Rothschild lists the numerous constraints to feeding astronauts. Bread is no good because particles are an inhalation hazard in microgravity. For the same reason, salt and pepper need to be in liquid form. Items like fresh vegetables and meat are too heavy and additionally, there is no refrigeration currently planned for upcoming Artemis missions.

“I try to keep track of what is happening in terms of flavours, mushroom meat, single cell proteins, algae, that sort of thing,” she says. “I’m very interested in innovations that can be taken to space, because on a two and a half-year roundtrip to Mars, you simply don’t want to prepackage every meal.”

This is where Rothschild will invite the food industry to imagine the kinds of solutions required to facilitate a mission to Mars. “I hope to take away from Fi Europe radically different ideas,” she says. “These are the people that know what people like to eat, and who are tracking the latest taste trends. Imagine being able to print a steak on Mars from single cell inks for example. Or if it’s your birthday … what if we could produce chocolate flavouring from a specific bacterium?”

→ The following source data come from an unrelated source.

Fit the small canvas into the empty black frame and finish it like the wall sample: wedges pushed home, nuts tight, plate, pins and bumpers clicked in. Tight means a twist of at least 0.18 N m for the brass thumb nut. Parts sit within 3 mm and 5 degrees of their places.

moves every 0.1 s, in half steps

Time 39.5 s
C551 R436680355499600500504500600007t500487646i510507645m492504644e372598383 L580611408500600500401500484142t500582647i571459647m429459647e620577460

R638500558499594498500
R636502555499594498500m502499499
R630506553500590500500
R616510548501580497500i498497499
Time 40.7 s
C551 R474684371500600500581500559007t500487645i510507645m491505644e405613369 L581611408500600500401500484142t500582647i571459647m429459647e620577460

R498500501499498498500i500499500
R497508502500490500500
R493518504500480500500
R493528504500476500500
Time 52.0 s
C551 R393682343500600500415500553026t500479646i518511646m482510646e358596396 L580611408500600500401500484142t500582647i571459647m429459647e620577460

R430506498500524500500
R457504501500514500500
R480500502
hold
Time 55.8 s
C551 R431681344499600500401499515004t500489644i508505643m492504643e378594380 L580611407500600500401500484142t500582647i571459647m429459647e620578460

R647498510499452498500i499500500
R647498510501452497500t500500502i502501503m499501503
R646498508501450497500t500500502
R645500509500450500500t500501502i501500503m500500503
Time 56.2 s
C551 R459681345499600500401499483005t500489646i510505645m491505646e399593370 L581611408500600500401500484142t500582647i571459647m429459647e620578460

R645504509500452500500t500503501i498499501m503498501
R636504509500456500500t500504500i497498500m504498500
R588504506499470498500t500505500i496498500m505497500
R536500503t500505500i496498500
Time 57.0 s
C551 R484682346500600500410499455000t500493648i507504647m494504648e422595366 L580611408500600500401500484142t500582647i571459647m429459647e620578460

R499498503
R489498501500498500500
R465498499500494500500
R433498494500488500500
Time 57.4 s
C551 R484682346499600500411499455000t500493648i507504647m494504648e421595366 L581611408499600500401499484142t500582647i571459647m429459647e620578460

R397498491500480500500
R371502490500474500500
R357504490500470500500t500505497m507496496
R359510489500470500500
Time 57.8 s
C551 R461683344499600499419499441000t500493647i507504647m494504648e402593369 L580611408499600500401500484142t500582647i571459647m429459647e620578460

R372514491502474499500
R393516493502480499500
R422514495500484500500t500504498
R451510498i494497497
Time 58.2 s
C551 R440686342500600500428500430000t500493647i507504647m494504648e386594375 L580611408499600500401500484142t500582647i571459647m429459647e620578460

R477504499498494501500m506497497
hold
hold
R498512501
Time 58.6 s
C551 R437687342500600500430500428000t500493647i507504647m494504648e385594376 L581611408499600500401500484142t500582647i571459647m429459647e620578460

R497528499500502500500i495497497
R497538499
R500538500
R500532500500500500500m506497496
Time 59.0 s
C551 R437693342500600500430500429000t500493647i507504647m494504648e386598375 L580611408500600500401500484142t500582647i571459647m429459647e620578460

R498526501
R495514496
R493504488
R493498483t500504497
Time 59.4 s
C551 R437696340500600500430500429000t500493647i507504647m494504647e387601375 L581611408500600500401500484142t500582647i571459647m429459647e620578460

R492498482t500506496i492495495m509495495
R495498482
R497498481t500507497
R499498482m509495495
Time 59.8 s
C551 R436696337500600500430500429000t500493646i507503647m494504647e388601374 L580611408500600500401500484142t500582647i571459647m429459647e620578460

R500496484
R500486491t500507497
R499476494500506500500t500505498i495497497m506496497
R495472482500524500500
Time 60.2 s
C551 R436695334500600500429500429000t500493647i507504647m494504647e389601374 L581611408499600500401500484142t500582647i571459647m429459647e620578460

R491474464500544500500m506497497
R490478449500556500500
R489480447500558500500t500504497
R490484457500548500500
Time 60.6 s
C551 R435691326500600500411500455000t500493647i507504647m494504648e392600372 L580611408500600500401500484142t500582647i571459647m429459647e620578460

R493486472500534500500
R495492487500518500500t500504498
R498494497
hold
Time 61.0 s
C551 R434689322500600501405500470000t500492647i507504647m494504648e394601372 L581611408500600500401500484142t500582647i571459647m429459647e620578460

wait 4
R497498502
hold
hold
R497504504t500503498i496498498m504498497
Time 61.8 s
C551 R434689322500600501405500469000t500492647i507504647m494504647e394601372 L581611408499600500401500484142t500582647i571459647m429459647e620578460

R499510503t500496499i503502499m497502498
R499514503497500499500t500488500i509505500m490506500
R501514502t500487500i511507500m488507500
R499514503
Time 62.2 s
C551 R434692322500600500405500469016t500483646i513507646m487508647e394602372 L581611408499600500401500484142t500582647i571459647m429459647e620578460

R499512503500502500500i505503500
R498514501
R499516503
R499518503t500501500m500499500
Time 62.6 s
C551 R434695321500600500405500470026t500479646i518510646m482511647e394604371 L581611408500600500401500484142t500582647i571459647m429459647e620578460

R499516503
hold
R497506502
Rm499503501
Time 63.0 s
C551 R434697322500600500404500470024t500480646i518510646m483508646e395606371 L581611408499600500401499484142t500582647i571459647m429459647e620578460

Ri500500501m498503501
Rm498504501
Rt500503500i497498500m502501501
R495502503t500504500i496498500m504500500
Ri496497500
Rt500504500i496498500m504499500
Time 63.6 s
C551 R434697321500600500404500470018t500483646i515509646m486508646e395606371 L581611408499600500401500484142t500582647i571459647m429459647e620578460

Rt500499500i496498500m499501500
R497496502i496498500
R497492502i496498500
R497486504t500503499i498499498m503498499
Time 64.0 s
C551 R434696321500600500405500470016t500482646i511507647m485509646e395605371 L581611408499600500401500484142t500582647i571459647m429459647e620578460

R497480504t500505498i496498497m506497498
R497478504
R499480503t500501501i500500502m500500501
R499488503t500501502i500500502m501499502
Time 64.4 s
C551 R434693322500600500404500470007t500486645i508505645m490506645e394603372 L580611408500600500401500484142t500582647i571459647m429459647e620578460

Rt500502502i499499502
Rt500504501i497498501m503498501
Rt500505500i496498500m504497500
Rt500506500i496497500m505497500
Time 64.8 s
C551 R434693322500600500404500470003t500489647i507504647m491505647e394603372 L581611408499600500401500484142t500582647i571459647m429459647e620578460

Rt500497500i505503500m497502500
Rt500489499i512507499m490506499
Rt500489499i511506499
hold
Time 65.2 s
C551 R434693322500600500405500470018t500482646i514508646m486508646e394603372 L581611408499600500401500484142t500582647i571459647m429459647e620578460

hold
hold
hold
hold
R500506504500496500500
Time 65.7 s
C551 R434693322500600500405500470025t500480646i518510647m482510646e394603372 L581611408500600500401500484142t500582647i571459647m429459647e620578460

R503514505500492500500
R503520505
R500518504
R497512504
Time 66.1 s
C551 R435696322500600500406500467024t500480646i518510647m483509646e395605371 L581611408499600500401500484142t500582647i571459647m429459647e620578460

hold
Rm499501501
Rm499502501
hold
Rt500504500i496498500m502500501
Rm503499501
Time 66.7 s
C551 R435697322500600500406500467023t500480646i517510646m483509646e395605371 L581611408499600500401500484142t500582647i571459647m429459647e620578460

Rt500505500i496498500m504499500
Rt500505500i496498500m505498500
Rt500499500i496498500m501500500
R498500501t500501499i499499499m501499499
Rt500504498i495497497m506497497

Lynn Rothschild will be speaking at this year’s Fi Europe on the subject of ‘Out of this world innovations: How space-driven biotech could shape a sustainable future’.

Rothschild is an astrobiologist focused on the origin and evolution of life, as well as the use of synthetic biology to enable space exploration. She was awarded the Isaac Asimov Award from the American Humanist Association and is a fellow of the California Academy of Sciences.